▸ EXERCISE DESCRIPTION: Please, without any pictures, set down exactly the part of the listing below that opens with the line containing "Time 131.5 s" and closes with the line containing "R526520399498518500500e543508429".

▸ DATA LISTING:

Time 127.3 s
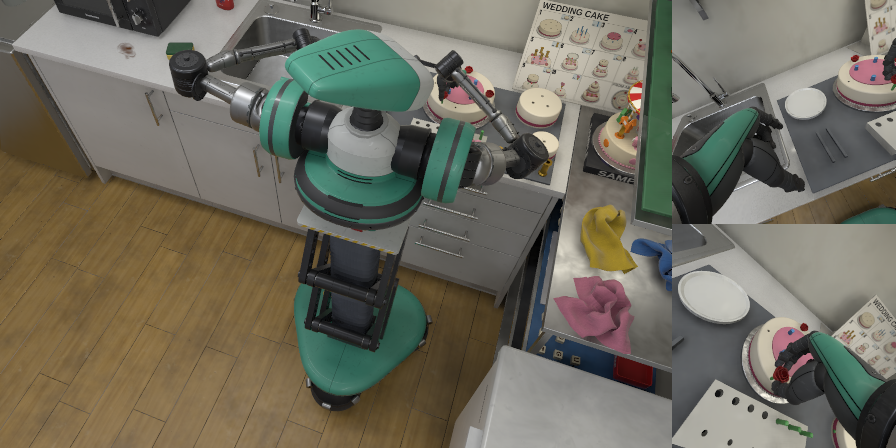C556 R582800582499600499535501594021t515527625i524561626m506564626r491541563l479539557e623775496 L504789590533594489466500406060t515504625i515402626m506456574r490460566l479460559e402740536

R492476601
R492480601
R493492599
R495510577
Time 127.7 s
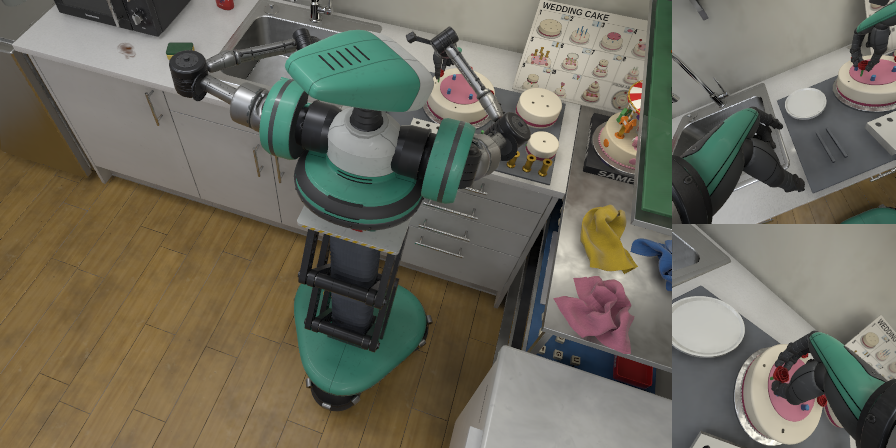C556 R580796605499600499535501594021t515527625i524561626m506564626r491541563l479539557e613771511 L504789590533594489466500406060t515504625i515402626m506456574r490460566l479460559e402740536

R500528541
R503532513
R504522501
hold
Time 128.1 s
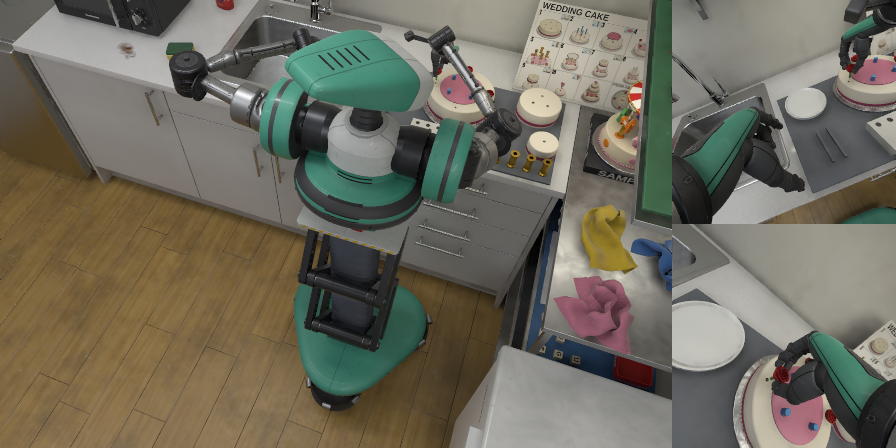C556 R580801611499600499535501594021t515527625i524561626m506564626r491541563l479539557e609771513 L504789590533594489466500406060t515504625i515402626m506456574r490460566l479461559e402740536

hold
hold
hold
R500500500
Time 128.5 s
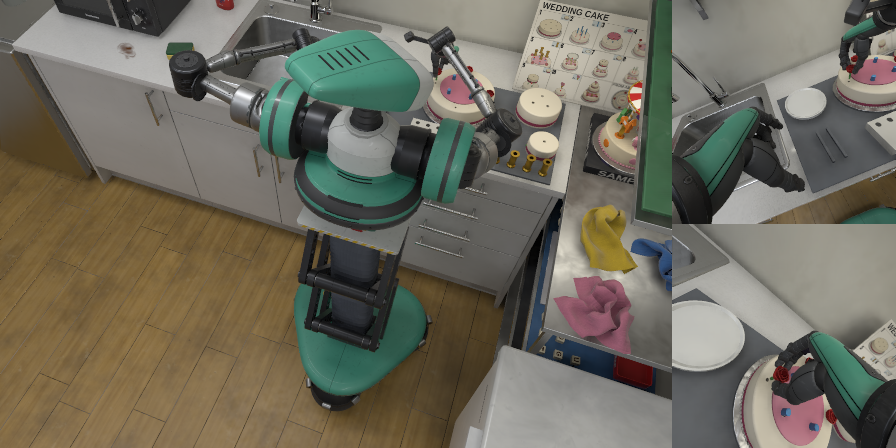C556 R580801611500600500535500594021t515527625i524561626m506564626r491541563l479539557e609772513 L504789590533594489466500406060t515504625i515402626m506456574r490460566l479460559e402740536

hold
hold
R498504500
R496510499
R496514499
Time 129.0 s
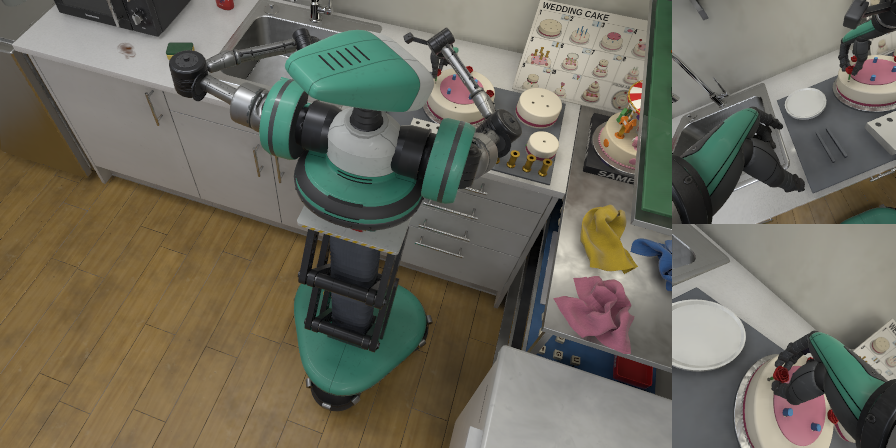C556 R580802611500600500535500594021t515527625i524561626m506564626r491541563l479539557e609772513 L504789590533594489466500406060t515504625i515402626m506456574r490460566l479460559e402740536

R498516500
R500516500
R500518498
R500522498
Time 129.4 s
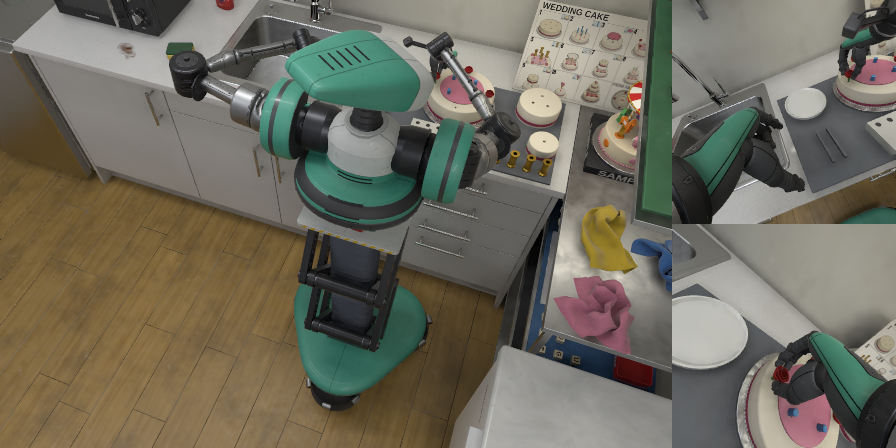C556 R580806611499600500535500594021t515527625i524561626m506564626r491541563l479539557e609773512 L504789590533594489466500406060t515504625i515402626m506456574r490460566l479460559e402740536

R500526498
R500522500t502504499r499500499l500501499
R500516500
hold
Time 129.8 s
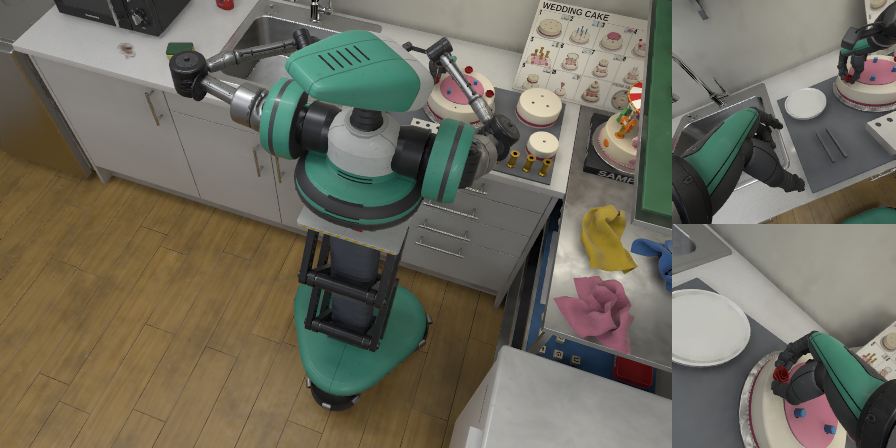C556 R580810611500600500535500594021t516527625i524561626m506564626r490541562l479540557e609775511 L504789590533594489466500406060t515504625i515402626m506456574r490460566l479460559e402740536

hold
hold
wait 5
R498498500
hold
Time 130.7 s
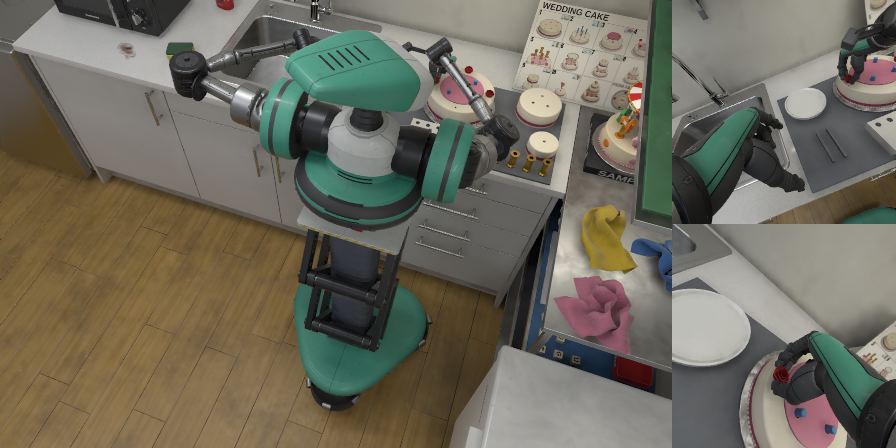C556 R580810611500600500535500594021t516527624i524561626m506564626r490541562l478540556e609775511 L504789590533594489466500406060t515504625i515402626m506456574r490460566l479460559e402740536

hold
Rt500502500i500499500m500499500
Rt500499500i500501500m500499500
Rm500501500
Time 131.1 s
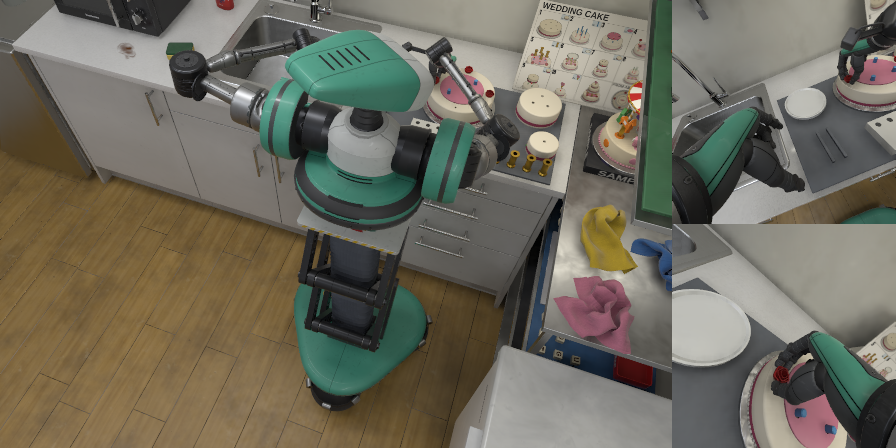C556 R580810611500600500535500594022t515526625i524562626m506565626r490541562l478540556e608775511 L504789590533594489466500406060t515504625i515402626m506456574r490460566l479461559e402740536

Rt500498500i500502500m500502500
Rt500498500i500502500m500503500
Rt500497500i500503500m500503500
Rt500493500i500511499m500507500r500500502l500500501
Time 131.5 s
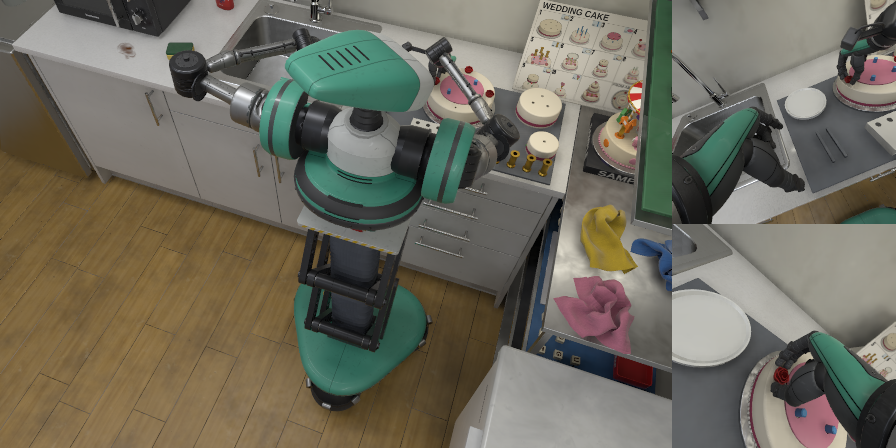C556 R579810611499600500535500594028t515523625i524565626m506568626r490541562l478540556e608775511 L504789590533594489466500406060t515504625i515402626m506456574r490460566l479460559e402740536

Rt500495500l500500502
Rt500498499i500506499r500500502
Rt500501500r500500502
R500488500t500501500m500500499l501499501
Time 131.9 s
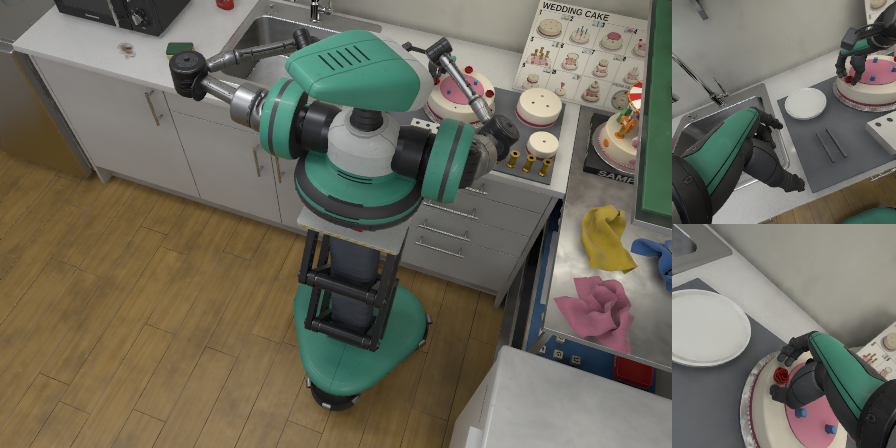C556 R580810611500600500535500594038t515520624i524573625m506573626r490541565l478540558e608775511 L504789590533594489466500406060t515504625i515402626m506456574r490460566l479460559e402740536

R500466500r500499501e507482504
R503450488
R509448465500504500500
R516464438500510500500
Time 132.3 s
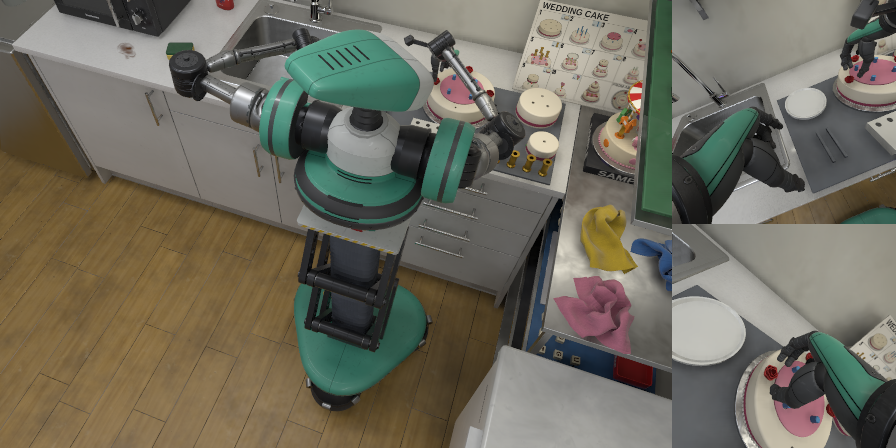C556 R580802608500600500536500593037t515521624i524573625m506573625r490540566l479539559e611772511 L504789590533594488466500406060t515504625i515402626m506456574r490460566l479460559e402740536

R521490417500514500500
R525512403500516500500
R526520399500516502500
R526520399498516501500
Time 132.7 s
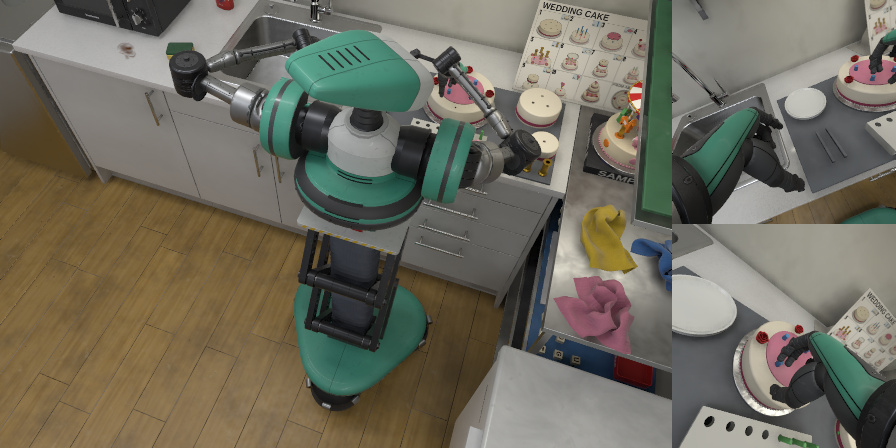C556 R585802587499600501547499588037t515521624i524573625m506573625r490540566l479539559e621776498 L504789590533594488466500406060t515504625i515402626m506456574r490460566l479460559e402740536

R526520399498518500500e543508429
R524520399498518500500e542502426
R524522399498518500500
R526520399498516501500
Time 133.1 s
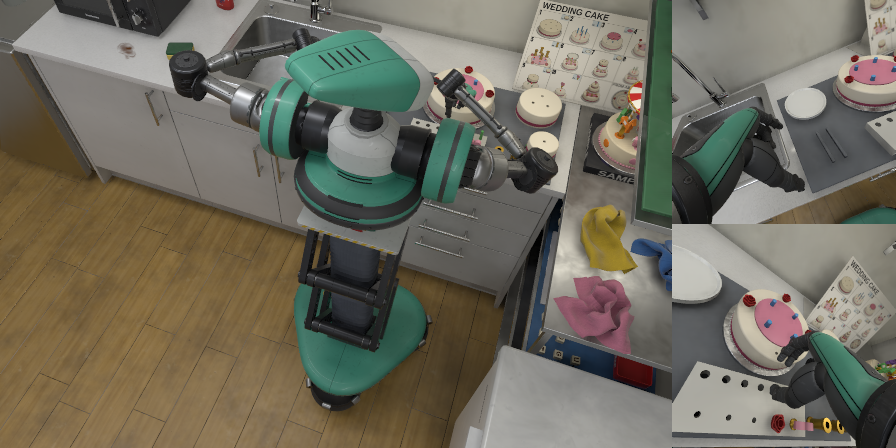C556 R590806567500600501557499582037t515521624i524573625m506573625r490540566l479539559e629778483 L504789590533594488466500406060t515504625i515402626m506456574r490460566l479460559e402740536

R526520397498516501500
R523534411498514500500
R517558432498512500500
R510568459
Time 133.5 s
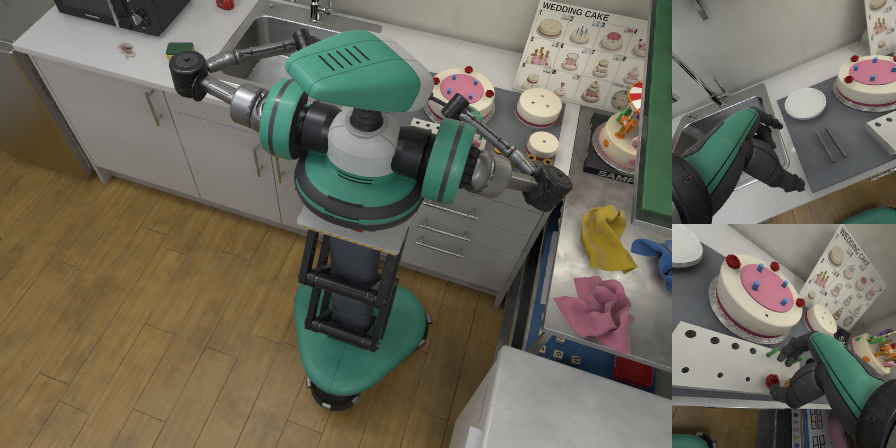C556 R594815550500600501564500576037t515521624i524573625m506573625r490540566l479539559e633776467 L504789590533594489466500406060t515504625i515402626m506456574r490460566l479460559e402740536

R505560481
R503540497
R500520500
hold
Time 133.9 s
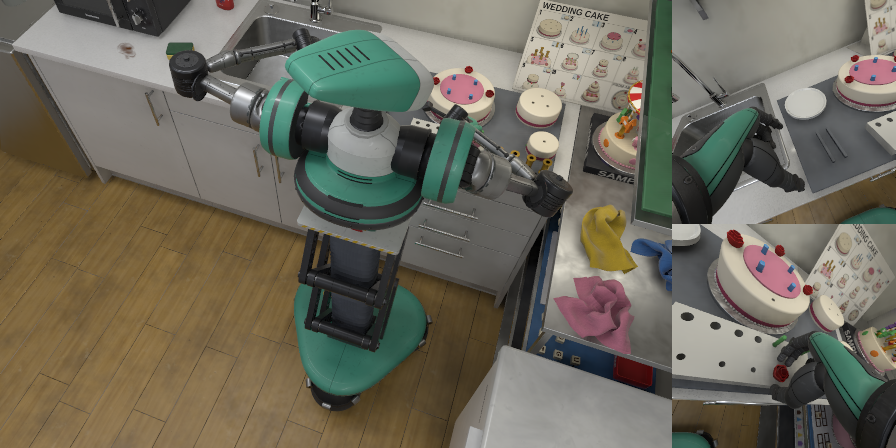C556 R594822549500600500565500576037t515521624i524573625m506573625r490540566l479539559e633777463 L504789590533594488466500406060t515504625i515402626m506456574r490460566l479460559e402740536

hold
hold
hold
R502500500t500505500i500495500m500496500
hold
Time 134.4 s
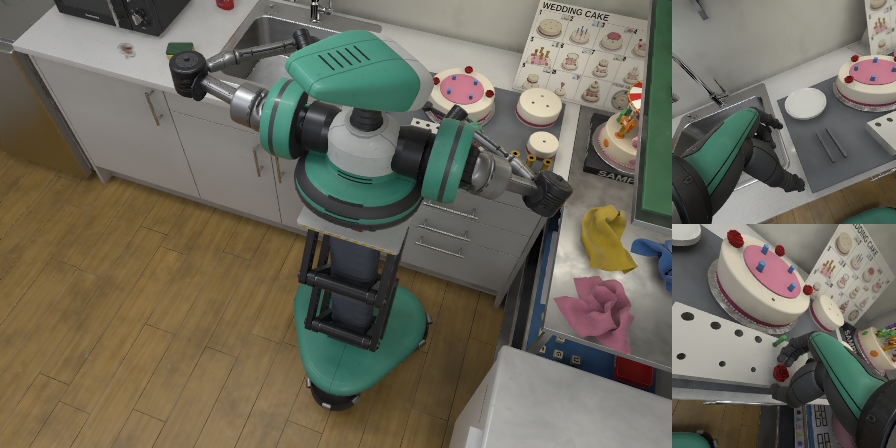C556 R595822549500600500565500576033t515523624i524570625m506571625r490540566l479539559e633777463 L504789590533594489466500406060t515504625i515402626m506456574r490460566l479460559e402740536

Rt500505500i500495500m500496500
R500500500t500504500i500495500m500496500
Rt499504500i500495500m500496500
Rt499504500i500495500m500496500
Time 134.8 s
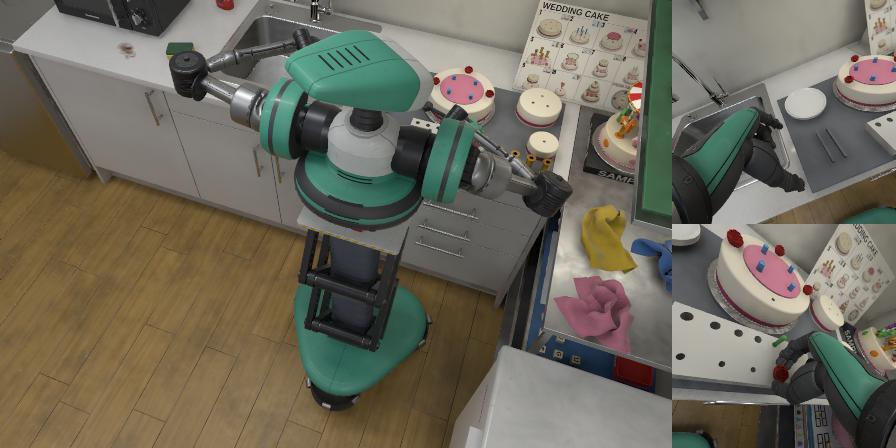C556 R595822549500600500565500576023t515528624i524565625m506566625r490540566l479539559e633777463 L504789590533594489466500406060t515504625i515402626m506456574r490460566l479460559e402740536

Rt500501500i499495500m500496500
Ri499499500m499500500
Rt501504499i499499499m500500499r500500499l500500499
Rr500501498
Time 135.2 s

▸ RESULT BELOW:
Time 131.5 s
C556 R579810611499600500535500594028t515523625i524565626m506568626r490541562l478540556e608775511 L504789590533594489466500406060t515504625i515402626m506456574r490460566l479460559e402740536

Rt500495500l500500502
Rt500498499i500506499r500500502
Rt500501500r500500502
R500488500t500501500m500500499l501499501
Time 131.9 s
C556 R580810611500600500535500594038t515520624i524573625m506573626r490541565l478540558e608775511 L504789590533594489466500406060t515504625i515402626m506456574r490460566l479460559e402740536

R500466500r500499501e507482504
R503450488
R509448465500504500500
R516464438500510500500
Time 132.3 s
C556 R580802608500600500536500593037t515521624i524573625m506573625r490540566l479539559e611772511 L504789590533594488466500406060t515504625i515402626m506456574r490460566l479460559e402740536

R521490417500514500500
R525512403500516500500
R526520399500516502500
R526520399498516501500
Time 132.7 s
C556 R585802587499600501547499588037t515521624i524573625m506573625r490540566l479539559e621776498 L504789590533594488466500406060t515504625i515402626m506456574r490460566l479460559e402740536

R526520399498518500500e543508429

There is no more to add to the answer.